As food crisis continue to wreak havoc in the continent owing to the protracted Russia-Ukraine warfare, the long-awaited ship carrying tons of grain to Africa has finally set forth.
This is a major breakthrough in efforts to get much-needed Ukrainian grain out of the conflict-hit country, back into global markets, and to countries worst affected by the global food crisis especially in Africa and the Middle-East.
The shipment of 23 000 metric tons of wheat grain will go to the World Food Programme’s (WFP’s) humanitarian response in the Horn of Africa where the threat of famine is escalating. The shipment was supposed to make significant sailing progress in time had it not got stuck in the war-torn European county at the port of Pivdennyi amid a Russian blockade inhibiting its free passage. The grain that is enroute to Africa is being transported in a Lebanese-flagged bulk carrier Brave Commander.
Tweeting on his timeline on the 13th of August, the Ukraine Infrastructure Minister, Oleksandr Kubrakov indicated that “The cargo ship Brave Commander arrived at the Pivdennyi Sea Port. Very soon Ukrainian grain will be delivered to Ethiopia.”
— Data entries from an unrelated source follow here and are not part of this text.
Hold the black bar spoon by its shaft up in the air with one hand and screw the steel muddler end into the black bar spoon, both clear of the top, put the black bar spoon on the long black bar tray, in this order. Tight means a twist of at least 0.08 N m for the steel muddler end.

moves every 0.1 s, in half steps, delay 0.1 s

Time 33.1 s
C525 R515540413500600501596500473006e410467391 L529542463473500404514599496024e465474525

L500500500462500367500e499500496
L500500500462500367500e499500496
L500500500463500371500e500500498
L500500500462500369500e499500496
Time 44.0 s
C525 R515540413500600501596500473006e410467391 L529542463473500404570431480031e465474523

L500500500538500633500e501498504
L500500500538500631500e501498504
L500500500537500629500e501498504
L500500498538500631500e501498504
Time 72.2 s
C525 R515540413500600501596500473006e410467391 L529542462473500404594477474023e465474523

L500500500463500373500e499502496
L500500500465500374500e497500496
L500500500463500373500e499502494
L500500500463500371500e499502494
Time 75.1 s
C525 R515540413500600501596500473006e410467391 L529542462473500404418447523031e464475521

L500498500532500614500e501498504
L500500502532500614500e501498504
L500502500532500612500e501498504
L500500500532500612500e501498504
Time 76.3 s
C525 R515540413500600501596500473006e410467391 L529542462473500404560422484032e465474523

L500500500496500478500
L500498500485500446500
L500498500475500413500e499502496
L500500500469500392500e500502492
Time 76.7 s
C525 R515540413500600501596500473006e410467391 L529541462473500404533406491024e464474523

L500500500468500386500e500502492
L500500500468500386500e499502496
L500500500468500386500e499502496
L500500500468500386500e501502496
Report says, once loaded the MV Brave Commander will carry a shipment of Ukrainian grain organised by the World Food Programme to Ethiopia via a grain corridor through the Black Sea brokered by the U.N. and Turkey in late July.
“Getting the Black Sea Ports open is the single most important thing we can do right now to help the world’s hungry,” said WFP Executive Director, David Beasley.
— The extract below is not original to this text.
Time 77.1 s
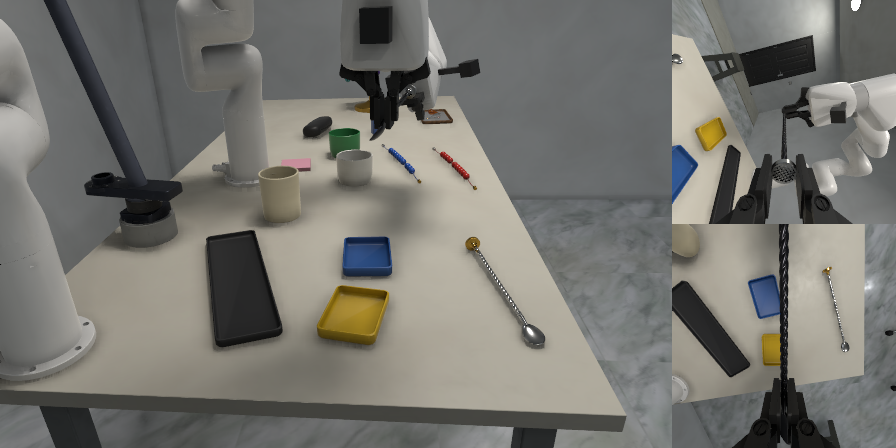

“It will take more than grain ships out of Ukraine to stop world hunger, but with Ukrainian grain back on global markets we have a chance to stop this global food crisis from spiraling even further,” added Beasley.
The dip in grain exports from Ukraine since the start of the war has driven up global food prices, sparking fears of shortages in Africa and the Middle East. While a number of ships have now left Ukraine carrying agricultural products, the Brave Commander is the first chartered by the United Nations World Food Programme (WFP).
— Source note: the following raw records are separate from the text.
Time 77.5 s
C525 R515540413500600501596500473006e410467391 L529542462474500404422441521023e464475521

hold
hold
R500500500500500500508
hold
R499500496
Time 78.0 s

Seventeen ships have left Ukrainian ports loaded with some 475,000 tons of agricultural products since the first vessel departed at the beginning of August. However, the previous shipments were all commercial. The Brave Commander cargo which left from Pivdennyi Seaport in the city of Yuzhne is the first shipment of its kind as part of a program to help countries facing famine.
The Ukrainian Infrastructure Ministry, which is in charge of shipments, said the grain was destined for consumers in Ethiopia, one of five countries that the UN considers most at risk from famine. “The ministry and the United Nations are working on ways to increase food supplies for the socially vulnerable sections of the African population,” the ministry said in a statement.
The progress made thus far follows a July 22nd deal involving the UN, Russia, and Ukraine July 22 in which parties agreed to reopen three Ukrainian ports – Odessa, Chernomorsk, and Yuzhny for grain that has been stuck for months because of the ongoing Russia-Ukraine war, which is now in its sixth month. The war has negatively impacted on the social and economic lifestyle of most Africans since food prices are now beyond reach of many.